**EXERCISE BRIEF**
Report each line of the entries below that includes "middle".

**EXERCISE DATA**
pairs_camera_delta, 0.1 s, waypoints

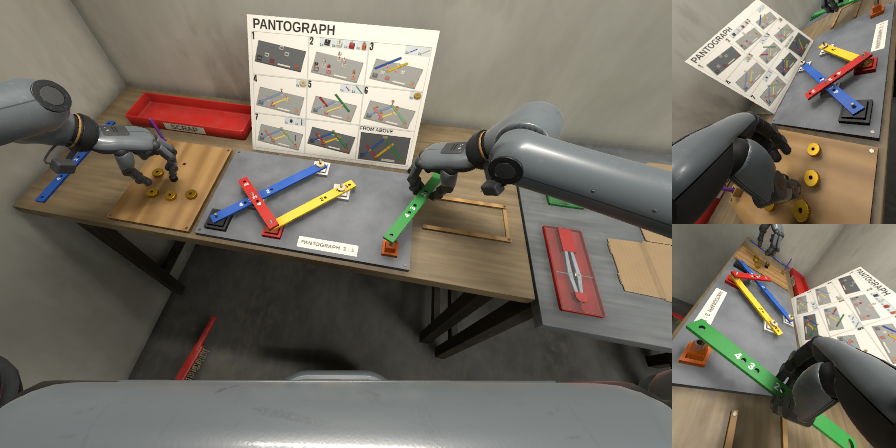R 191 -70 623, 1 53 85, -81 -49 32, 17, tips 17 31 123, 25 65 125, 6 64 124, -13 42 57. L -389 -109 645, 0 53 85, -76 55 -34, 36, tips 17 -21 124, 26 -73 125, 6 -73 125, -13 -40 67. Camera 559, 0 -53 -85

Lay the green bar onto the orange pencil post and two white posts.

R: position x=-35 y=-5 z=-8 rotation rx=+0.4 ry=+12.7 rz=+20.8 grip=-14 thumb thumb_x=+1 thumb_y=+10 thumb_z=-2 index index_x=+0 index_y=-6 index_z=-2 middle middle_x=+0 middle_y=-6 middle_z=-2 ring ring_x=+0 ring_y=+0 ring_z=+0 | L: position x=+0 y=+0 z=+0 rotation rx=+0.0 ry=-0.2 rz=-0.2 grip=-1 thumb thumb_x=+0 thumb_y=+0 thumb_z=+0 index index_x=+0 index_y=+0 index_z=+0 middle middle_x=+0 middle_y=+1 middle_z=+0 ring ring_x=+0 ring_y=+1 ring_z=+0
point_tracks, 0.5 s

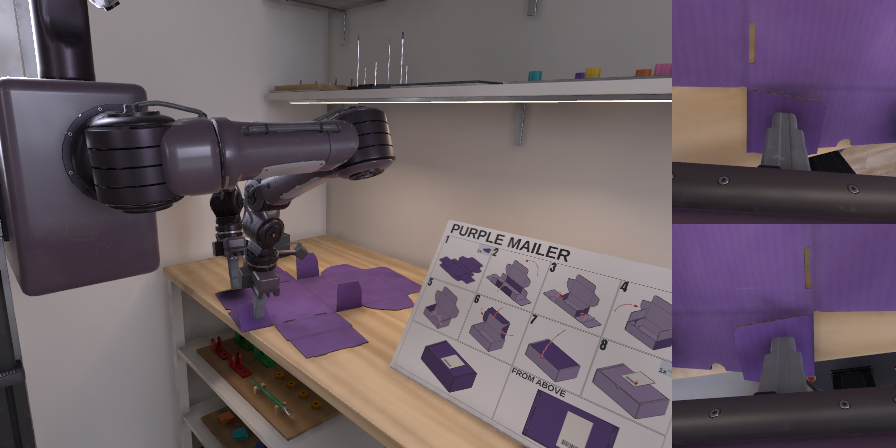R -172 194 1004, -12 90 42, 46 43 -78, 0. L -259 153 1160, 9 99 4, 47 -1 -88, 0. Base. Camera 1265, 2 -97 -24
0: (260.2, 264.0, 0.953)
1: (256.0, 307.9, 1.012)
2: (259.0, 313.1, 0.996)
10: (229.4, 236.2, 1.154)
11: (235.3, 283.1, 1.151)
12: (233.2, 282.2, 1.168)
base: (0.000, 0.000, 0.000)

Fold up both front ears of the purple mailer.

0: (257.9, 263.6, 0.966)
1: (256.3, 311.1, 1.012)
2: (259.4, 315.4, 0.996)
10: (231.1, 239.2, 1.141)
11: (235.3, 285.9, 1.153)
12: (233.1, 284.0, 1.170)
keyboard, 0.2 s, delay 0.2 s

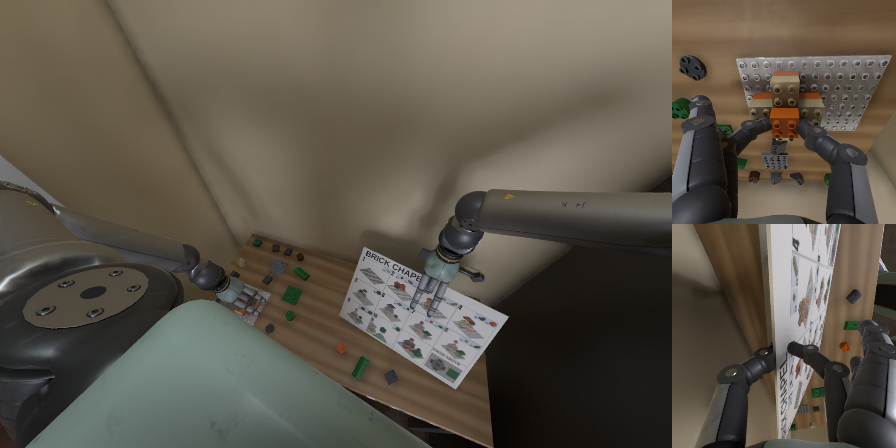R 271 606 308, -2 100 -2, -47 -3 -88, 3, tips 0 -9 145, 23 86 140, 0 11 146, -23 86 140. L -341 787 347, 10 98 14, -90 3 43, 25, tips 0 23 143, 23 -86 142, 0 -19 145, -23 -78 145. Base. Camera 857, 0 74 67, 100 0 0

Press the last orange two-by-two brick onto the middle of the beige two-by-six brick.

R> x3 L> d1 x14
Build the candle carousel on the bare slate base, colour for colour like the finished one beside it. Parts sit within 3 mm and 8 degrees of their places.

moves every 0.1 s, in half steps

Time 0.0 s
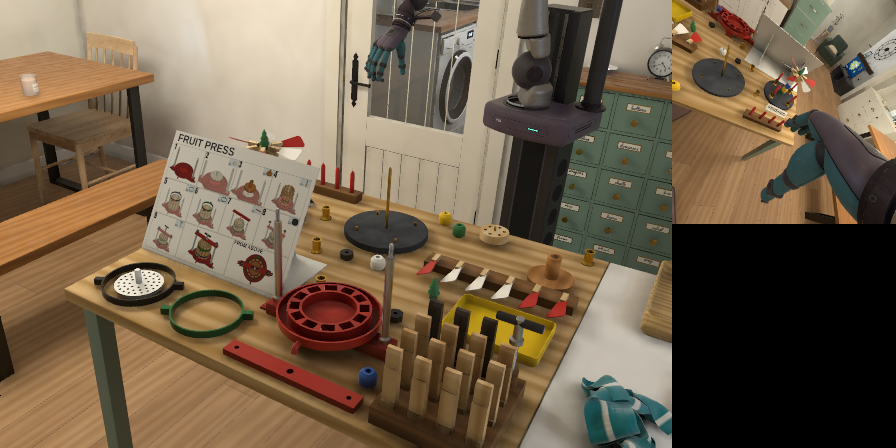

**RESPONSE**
R: position x=-35 y=-5 z=-8 rotation rx=+0.4 ry=+12.7 rz=+20.8 grip=-14 thumb thumb_x=+1 thumb_y=+10 thumb_z=-2 index index_x=+0 index_y=-6 index_z=-2 middle middle_x=+0 middle_y=-6 middle_z=-2 ring ring_x=+0 ring_y=+0 ring_z=+0 | L: position x=+0 y=+0 z=+0 rotation rx=+0.0 ry=-0.2 rz=-0.2 grip=-1 thumb thumb_x=+0 thumb_y=+0 thumb_z=+0 index index_x=+0 index_y=+0 index_z=+0 middle middle_x=+0 middle_y=+1 middle_z=+0 ring ring_x=+0 ring_y=+1 ring_z=+0
Press the last orange two-by-two brick onto the middle of the beige two-by-six brick.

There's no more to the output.